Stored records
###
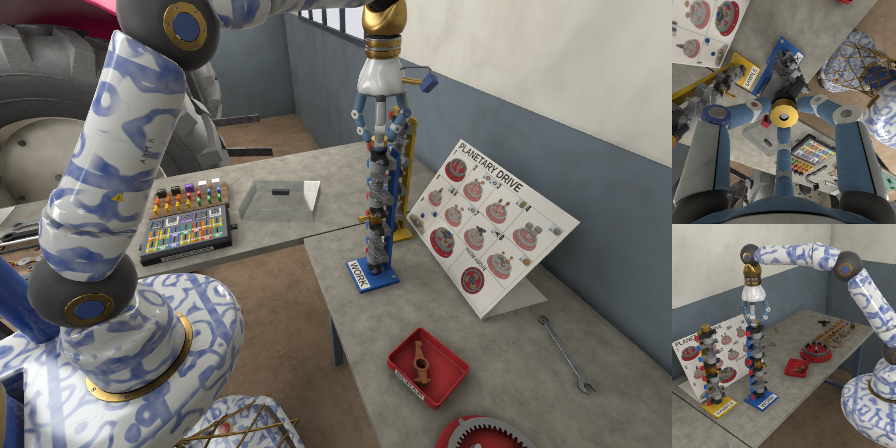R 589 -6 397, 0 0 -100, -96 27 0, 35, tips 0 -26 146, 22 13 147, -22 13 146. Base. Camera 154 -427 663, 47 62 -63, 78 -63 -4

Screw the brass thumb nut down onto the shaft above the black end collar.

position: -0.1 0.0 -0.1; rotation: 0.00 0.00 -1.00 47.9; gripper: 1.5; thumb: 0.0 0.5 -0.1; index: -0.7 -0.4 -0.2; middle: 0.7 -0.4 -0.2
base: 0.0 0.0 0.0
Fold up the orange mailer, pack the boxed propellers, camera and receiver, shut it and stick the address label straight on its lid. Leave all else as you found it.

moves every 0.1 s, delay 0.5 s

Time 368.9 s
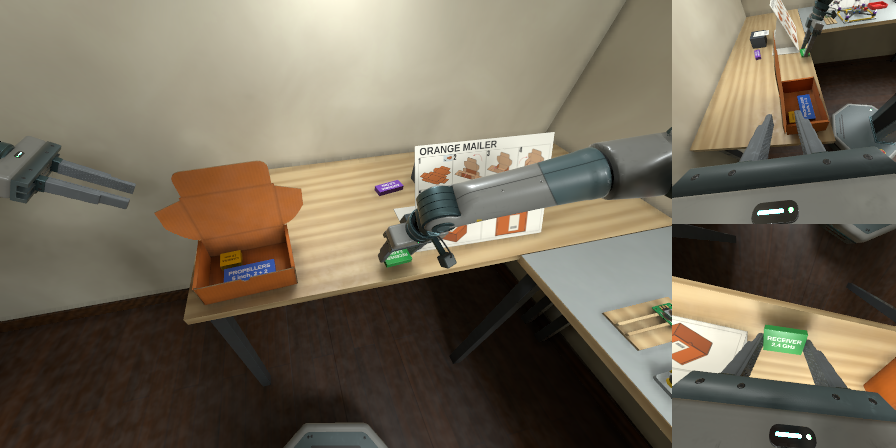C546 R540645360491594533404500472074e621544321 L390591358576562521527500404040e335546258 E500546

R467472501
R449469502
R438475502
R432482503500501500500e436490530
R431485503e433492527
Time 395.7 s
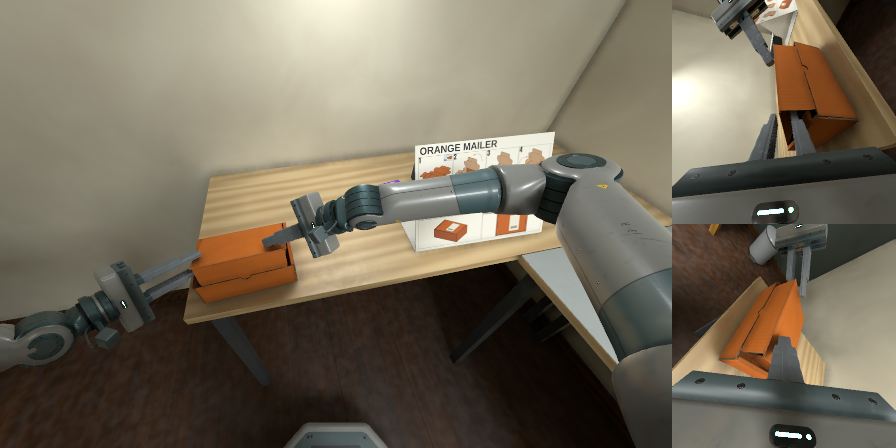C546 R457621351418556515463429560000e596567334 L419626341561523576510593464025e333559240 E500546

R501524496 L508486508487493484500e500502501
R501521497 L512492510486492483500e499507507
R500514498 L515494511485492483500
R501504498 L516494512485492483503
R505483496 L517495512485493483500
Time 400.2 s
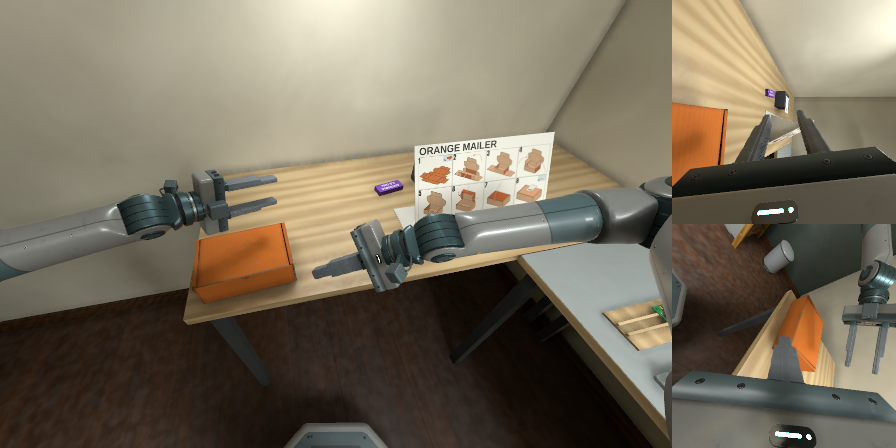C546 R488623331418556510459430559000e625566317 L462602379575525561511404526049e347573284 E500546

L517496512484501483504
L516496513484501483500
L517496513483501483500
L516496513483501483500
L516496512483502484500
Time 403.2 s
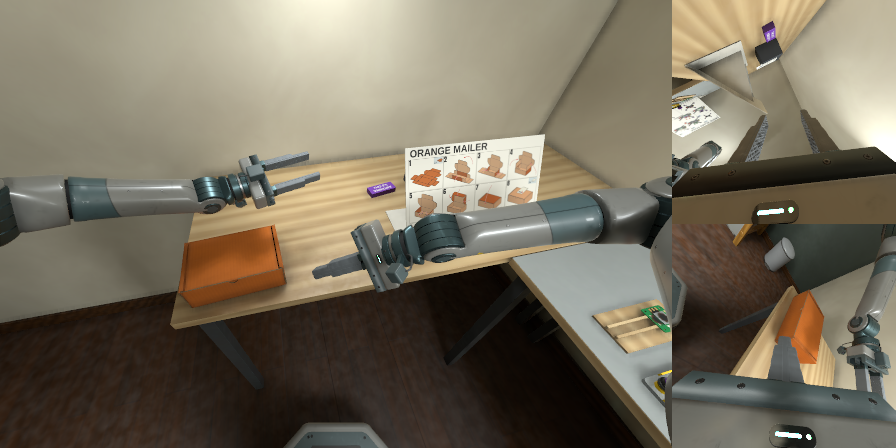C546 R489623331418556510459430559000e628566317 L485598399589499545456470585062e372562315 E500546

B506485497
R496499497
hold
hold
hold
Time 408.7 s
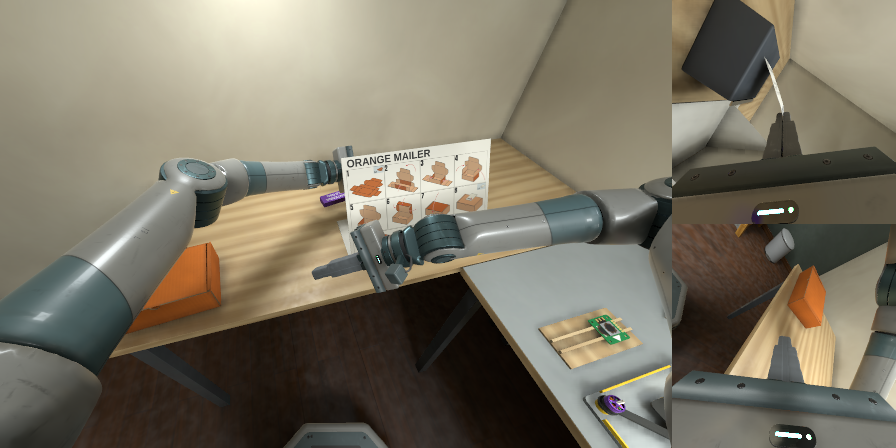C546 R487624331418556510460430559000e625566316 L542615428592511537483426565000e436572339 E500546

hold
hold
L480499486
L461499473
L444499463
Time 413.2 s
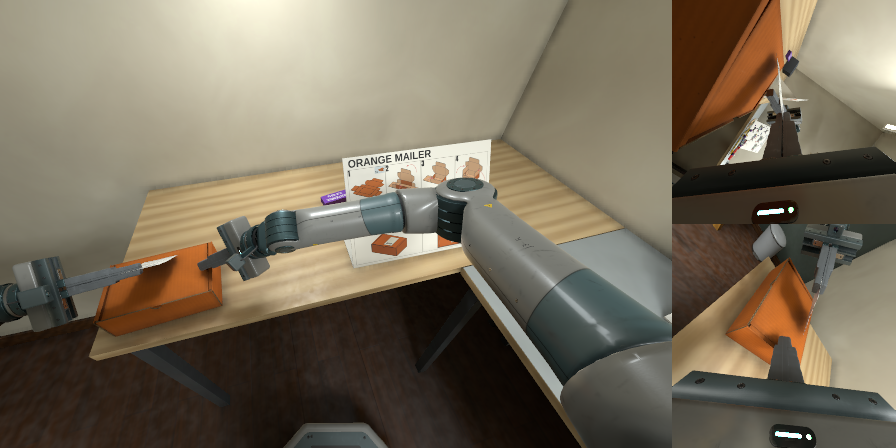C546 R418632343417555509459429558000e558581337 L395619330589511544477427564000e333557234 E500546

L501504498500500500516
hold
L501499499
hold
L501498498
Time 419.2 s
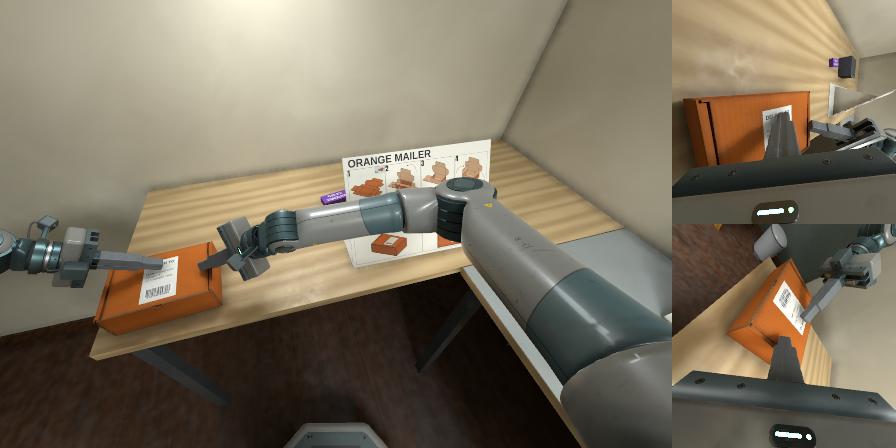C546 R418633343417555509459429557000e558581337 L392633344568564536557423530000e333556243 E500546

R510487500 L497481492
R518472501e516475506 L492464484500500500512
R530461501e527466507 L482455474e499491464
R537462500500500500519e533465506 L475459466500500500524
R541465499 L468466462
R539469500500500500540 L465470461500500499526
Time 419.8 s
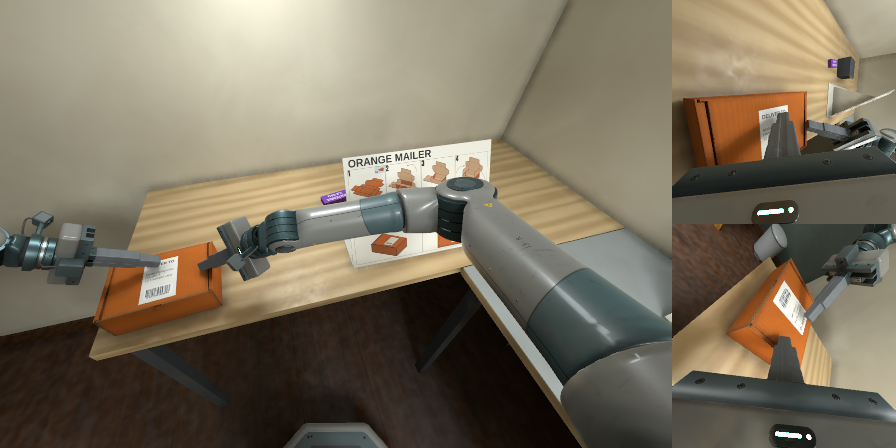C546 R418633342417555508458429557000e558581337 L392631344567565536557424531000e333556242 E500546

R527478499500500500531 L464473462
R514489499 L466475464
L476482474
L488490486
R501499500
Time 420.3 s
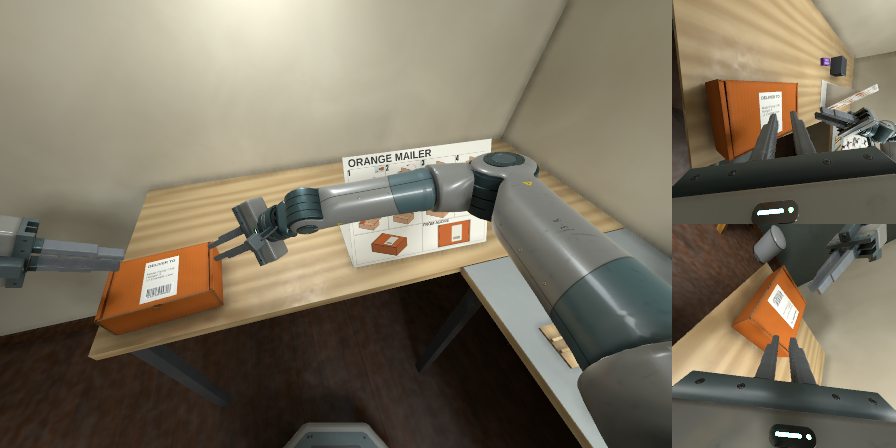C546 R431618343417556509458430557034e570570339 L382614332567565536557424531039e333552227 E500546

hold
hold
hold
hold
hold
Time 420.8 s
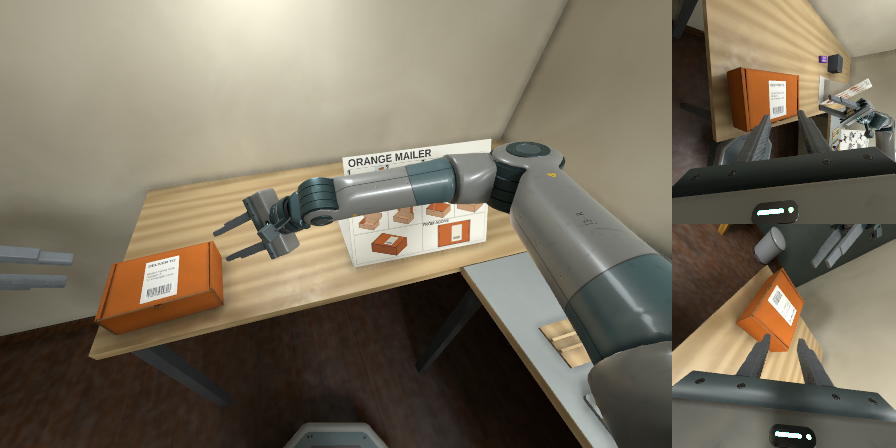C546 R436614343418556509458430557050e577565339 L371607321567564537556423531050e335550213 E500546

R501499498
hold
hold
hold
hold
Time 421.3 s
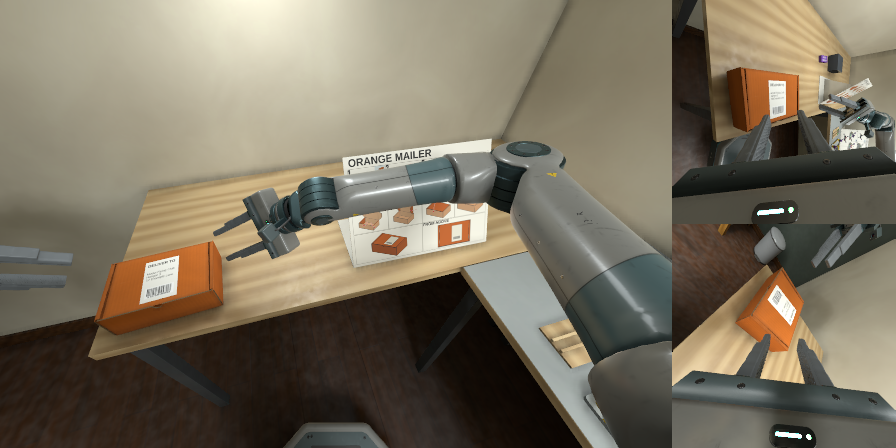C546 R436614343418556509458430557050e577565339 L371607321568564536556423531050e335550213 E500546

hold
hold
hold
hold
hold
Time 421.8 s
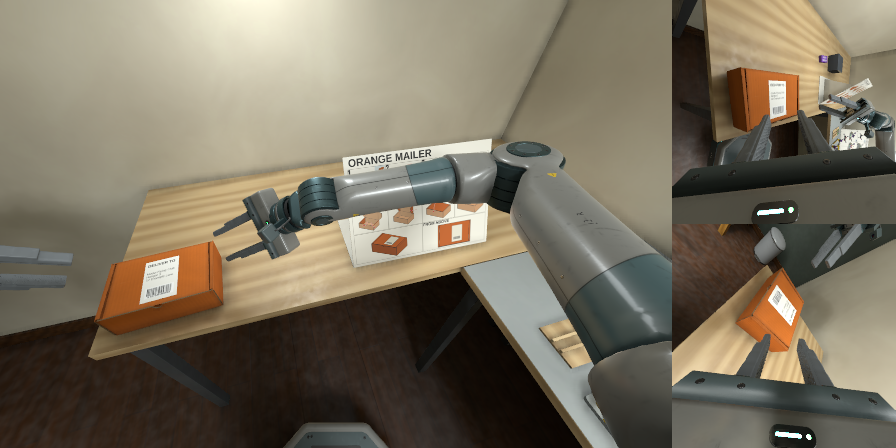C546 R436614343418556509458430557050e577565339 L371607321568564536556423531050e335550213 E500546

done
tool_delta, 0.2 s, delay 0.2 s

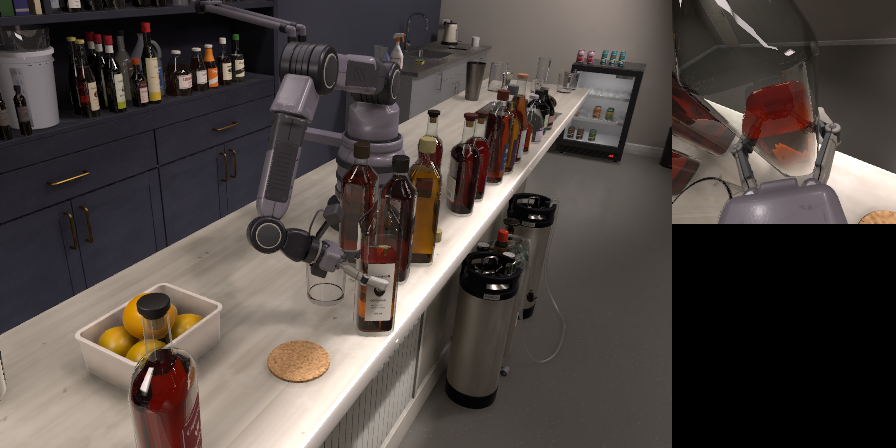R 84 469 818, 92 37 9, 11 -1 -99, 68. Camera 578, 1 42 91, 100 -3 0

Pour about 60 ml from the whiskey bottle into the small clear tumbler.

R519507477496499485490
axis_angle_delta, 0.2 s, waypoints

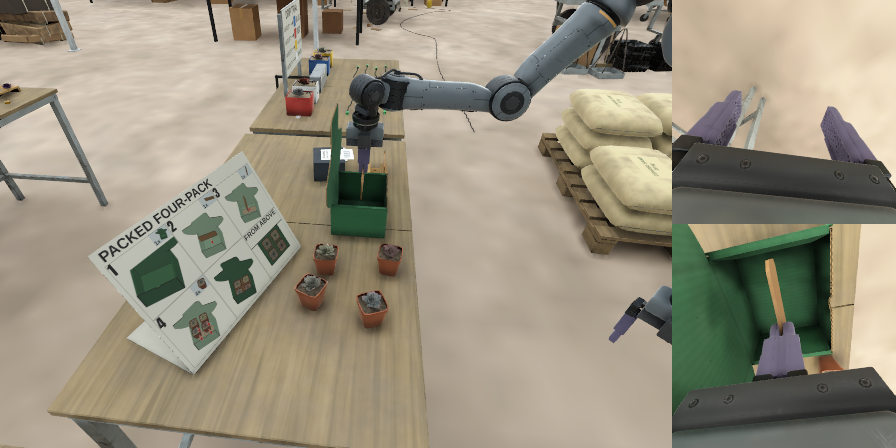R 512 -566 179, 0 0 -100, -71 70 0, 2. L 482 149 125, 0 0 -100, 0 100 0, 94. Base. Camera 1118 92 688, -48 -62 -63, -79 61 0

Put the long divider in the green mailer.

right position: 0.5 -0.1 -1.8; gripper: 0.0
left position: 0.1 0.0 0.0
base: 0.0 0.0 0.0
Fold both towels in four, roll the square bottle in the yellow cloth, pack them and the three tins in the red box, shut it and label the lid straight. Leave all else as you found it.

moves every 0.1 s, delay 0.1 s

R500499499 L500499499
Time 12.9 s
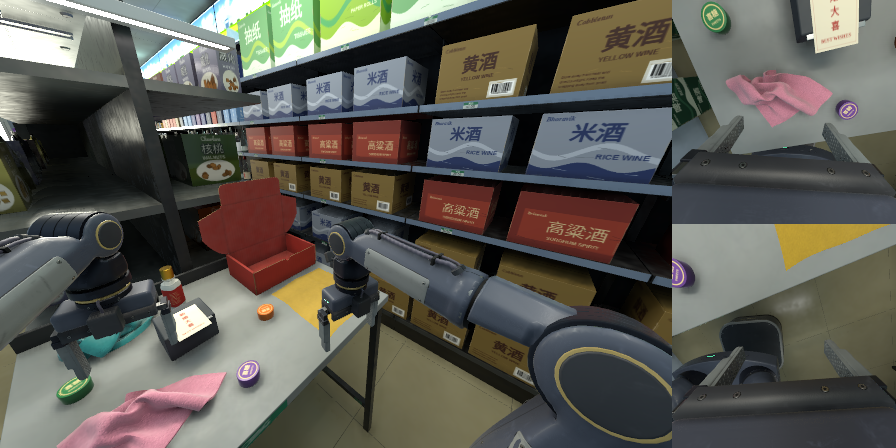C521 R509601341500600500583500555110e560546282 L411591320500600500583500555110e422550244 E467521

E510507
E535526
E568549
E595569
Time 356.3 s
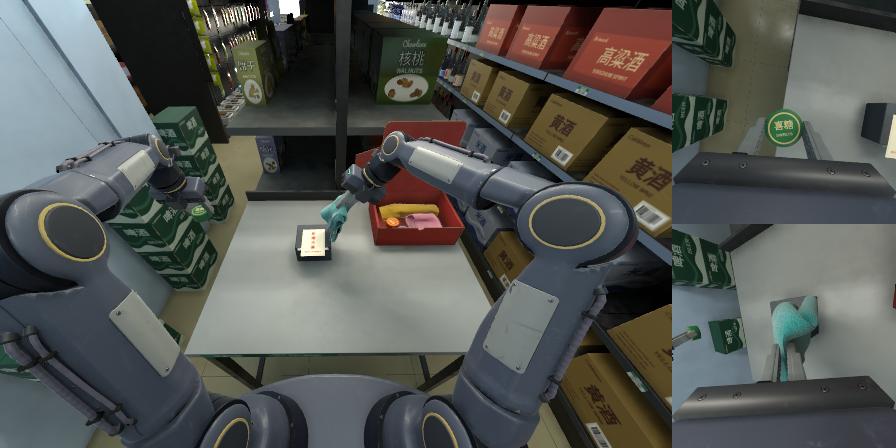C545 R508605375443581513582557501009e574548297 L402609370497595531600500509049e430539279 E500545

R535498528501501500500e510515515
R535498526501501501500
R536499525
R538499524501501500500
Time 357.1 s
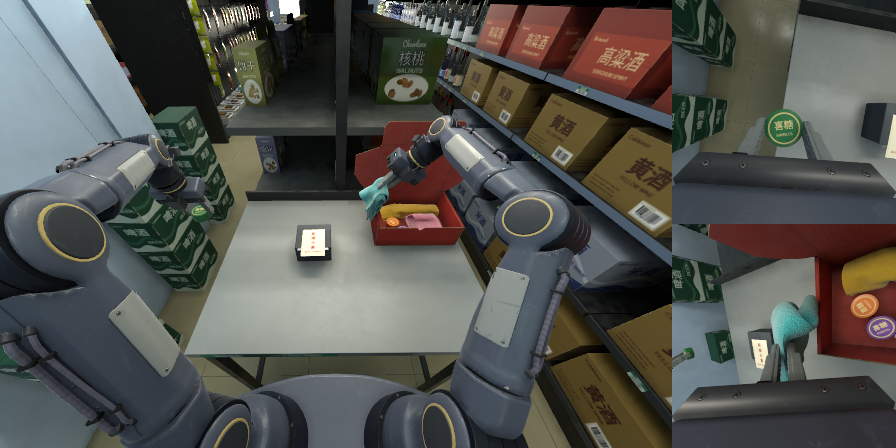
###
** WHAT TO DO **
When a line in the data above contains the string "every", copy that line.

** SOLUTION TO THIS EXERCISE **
moves every 0.1 s, delay 0.5 s
moves every 0.1 s, delay 0.1 s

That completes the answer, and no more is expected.